Wer kennt das nicht: Man will am Samstagvormittag nur schnell eine Packung Milch kaufen und an den Kassen stehen die Leute Schlange – oft die ältere Generation vor den regulären Kassen und die jüngere Generation vor den Self-Checkout-Kassen.
Mit dem langen Anstehen und mühsamen Scannen aller Produkte soll nun Schluss sein. Jedenfalls für den Online-Handelsgigant Amazon. Dieser startet einen Testversuch mit einem Lebensmittelgeschäft in Seattle – ohne Kassen.
So einfach soll es gehen: Am Eingang wird ein Strichcode in der kostenlosen Amazon-Go-App gescannt, so checkt man in das Geschäft ein.
Von nun an findet das Einkaufen gleichzeitig online als auch offline statt – was ich aus den Regalen nehme und in meinen Einkaufswagen lege, wird durch Sensoren gleichzeitig digital erfasst und wandert auch in meinen virtuellen Einkaufskorb.
Überlegt man es sich anders, kann man das Produkt zurück ins Regal stellen und wird automatisch aus der Einkaufsliste gelöscht. Vorausgesetzt, das Smartphone und die Sensor-Technik erfasst alles richtig.
Am Schluss kann ich den Laden schnurstracks verlassen. Die Rechnung wird beim Ausgang automatisch über mein Amazon-Konto abgebucht. Angeblich sei nicht einmal ein Checkout nötig.
Die Technik sei ähnlich wie bei selbstfahrenden Autos, erklärt Amazon. Dieses Konzept wird nun in Seattle in einem ersten Geschäft ausschliesslich von Amazon-Mitarbeiter getestet. Der erste öffentliche Laden soll voraussichtlich Anfang 2017 eröffnet werden.
Im Laden soll man alle möglichen Lebensmittel finden können, von frischen Nahrungsmittel bis hin zu Dosenfutter und Fertigprodukten. Köche sollen vor Ort Snacks und kleine Gerichte zubereiten.

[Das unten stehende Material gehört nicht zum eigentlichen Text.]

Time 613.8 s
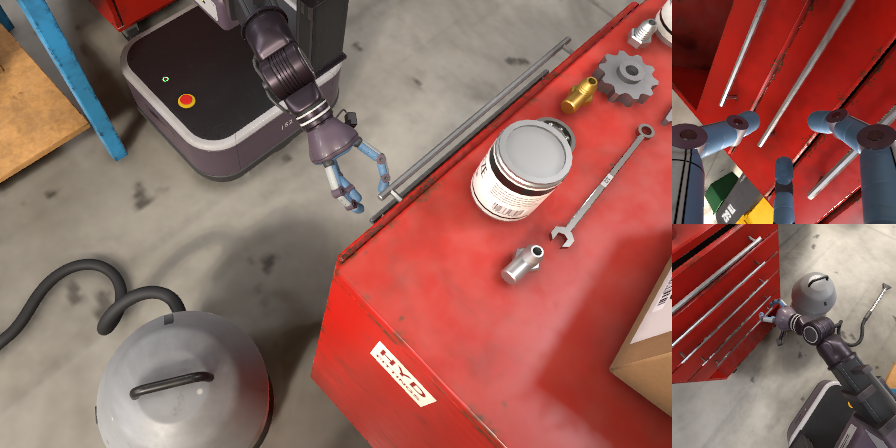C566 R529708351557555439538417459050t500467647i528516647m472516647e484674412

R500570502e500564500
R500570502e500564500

Eine Neuheit ist das «Amazon Meal Kit», worin alle Zutaten enthalten sind, um zu Hause innerhalb 30 Minuten eine frische Mahlzeit zuzubereiten.
Dass Amazon Lebensmittel verkauft, ist nicht neu. Über den Service Amazon Fresh liefert der Online-Handel die Produkte den Kunden nach Hause. Wieso nun also dieser «Rückschritt» in Richtung offline?

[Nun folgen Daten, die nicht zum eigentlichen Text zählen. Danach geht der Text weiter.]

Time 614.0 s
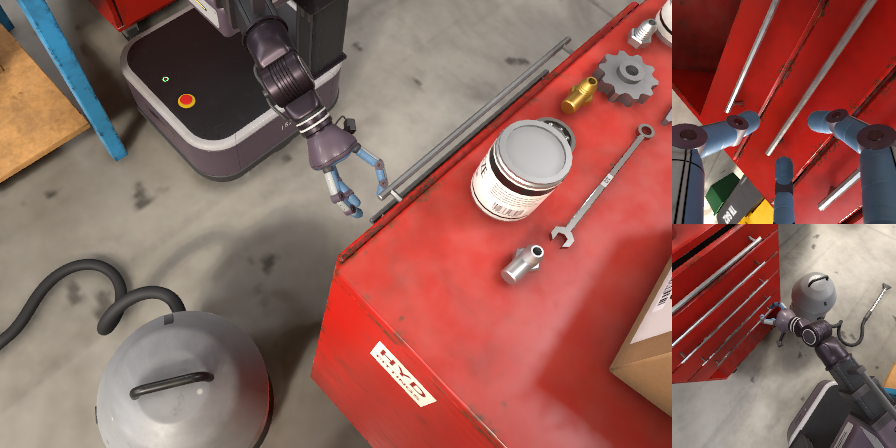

Nach Einschätzung des Branchenanalysten Jan Dawson von Jackdaw Research kam der Internetriese zur Erkenntnis, dass sich nicht alle Waren für den Online-Versandhandel eignen. Gerade für solche Produkte soll Amazon Go also Amazon Fresh ergänzen.

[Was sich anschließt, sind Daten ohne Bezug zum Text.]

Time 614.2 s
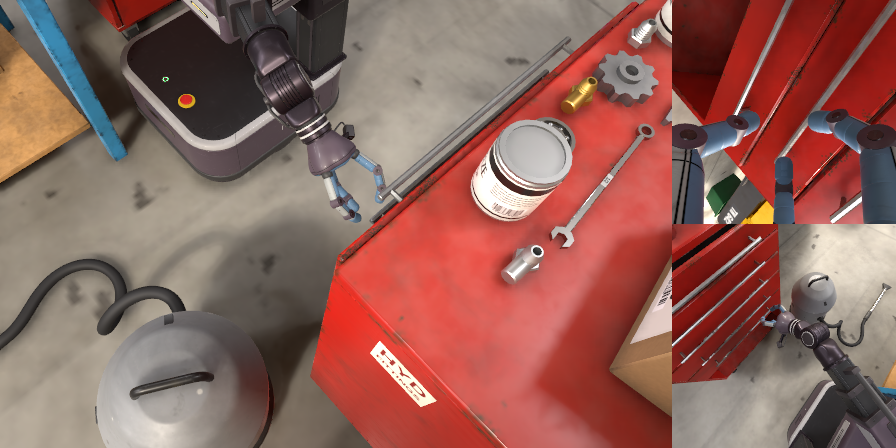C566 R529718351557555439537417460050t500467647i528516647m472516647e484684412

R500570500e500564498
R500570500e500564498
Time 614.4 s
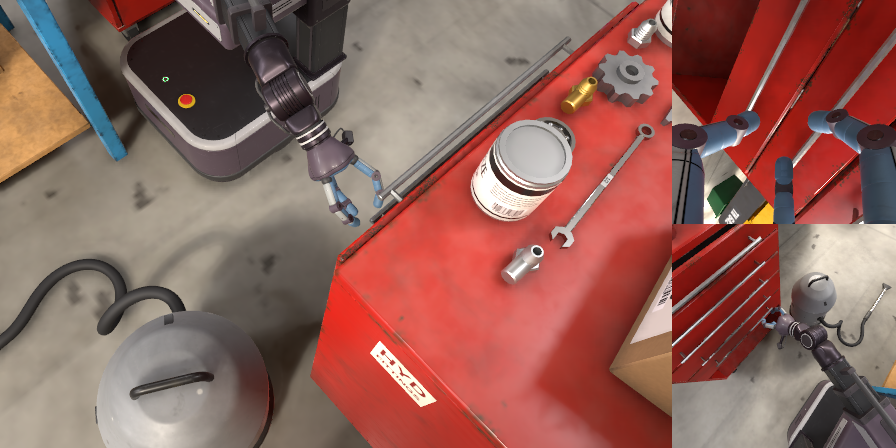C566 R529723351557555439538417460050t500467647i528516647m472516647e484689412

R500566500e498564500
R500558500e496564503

Hunderte dieser Läden im Land wären eine echte Bedrohung für die bestehenden Supermarkt-Ketten, fügte er hinzu. Amazon strebt nicht nur Hunderte, sondern gar 2000 solcher Geschäfte an, heisst es im Wall Street Journal.
Die Idee, die Kassenbereiche abzuschaffen, ist in der Branche zwar nicht neu, doch für die Händler sind sie kostenintensiv, ohne dass die Kunden Zeit sparen. Automatisierte Abrechnungssysteme sind bisher über Versuchsstadien noch nicht hinausgekommen.